Canon EF 100-400mm f/4.5-5.6 L IS II USM Lens Review

May 17, 2015  •  7 Comments

The long anticipated replacement to the original Canon 100-400 L lens finally became available towards the end of 2014.  This is about 15 years after the launch of the original 100-400 lens!  Is the new version a worthy successor to the original?  And how does it compare to the competition?

This mini review of the new Canon 100-400 L IS II is not technically inclined but based on real life usage.  There are no charts etc. Only my personal experience and comments as well as sample images.   I will also compare the new Canon 100-400 L IS II to the Tamron SP 150-600mm f/5-6.3 Di VC USD.

First Impression
Quality!!!  Handling this lens immediately gives one the impression of excellent build quality.  The lens has no "play" when zoomed, the lens hood attaches is a positive way, the buttons all feel solid and Canon supply a very nice protective case.  The lens hood also has a opening which allows one to adjust a polarising filter without removing the hood - simple but neat feature.  The lens is also weather sealed.

Handling
Compared to the Tamron 150-600mm it is considerably smaller and easier to carry.  The trade-off is the maximum zoom of 400mm which is perhaps too short for some situations when photographing birds or small wildlife.  However, I find it easy to use for long periods of time without getting overly tired.  Also it fits into my Lowepro Flipside 400 camera bag without a problem. 

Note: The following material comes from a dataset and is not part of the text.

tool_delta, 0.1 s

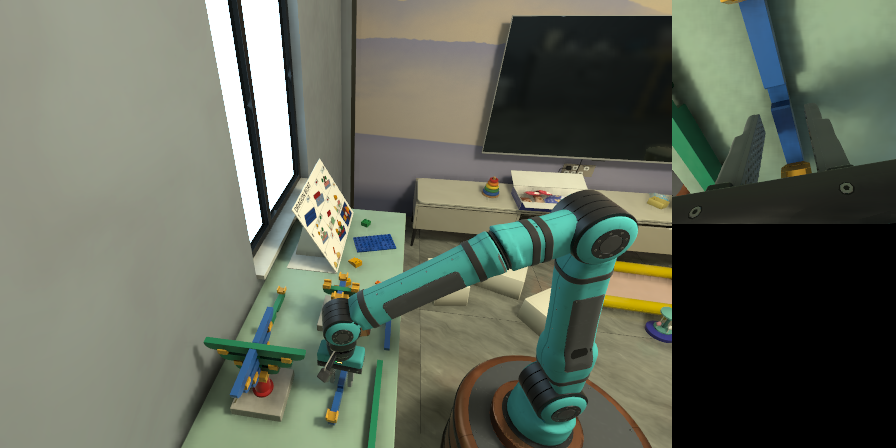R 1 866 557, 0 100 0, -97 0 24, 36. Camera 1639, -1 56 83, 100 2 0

The IS works extremely well.  Hand held at 400mm and 1/100th second produces consistently sharp images. At this shutter speed the only blur is because of subject movement.

I prefer the new twist action to zoom over the old push pull method.  Not that I ever minded the push pull action.  Some will also argue that twist action is better because it doesn't suck dust into the lens.

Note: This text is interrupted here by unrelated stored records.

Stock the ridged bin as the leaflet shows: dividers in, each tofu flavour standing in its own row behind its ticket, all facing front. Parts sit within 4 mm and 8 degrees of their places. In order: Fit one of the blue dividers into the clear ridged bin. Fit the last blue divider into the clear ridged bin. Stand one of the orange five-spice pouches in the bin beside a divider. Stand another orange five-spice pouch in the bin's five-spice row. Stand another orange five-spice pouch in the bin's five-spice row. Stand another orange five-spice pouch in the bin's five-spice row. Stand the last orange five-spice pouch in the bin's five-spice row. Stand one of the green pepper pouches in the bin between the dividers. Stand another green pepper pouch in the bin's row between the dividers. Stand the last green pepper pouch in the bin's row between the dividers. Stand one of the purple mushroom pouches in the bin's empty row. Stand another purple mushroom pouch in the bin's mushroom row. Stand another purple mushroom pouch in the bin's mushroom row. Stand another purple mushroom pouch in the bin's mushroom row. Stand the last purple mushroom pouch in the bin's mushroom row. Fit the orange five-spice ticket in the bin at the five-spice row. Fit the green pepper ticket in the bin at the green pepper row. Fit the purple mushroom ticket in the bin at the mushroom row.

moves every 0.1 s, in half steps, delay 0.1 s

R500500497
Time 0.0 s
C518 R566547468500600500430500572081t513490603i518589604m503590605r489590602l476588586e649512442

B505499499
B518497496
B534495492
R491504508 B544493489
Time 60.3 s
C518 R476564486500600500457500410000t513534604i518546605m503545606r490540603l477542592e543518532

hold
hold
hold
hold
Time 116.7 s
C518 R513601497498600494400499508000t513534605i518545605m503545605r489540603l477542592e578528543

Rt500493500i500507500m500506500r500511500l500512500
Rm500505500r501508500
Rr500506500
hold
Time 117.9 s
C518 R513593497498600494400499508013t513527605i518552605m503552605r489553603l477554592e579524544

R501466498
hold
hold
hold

Closest Focusing Distance (perhaps the best feature of the lens!)
The lens can focus at a closest distance of about 0,98m (98cm).  This is compared to 1,8m for the original Canon 100-400 and 2,7m for the Tamron 150-600mm.  This ability to focus so close opens up a lot of new opportunities. The lens almost operates as a macro lens when focused at it's closest.  The image below was shot in a small aviary.  I was just over a meter away from the small quail.  With the original Canon 100-400 or the Tamron 150-600 I would not have been able to get this shot due to limited space in the aviary.  Also, getting closer to the subject means the frame is better filled and less cropping is necessary.  And depth of field gets narrower as one gets closer to the subject - the result is beautiful blurred backgrounds.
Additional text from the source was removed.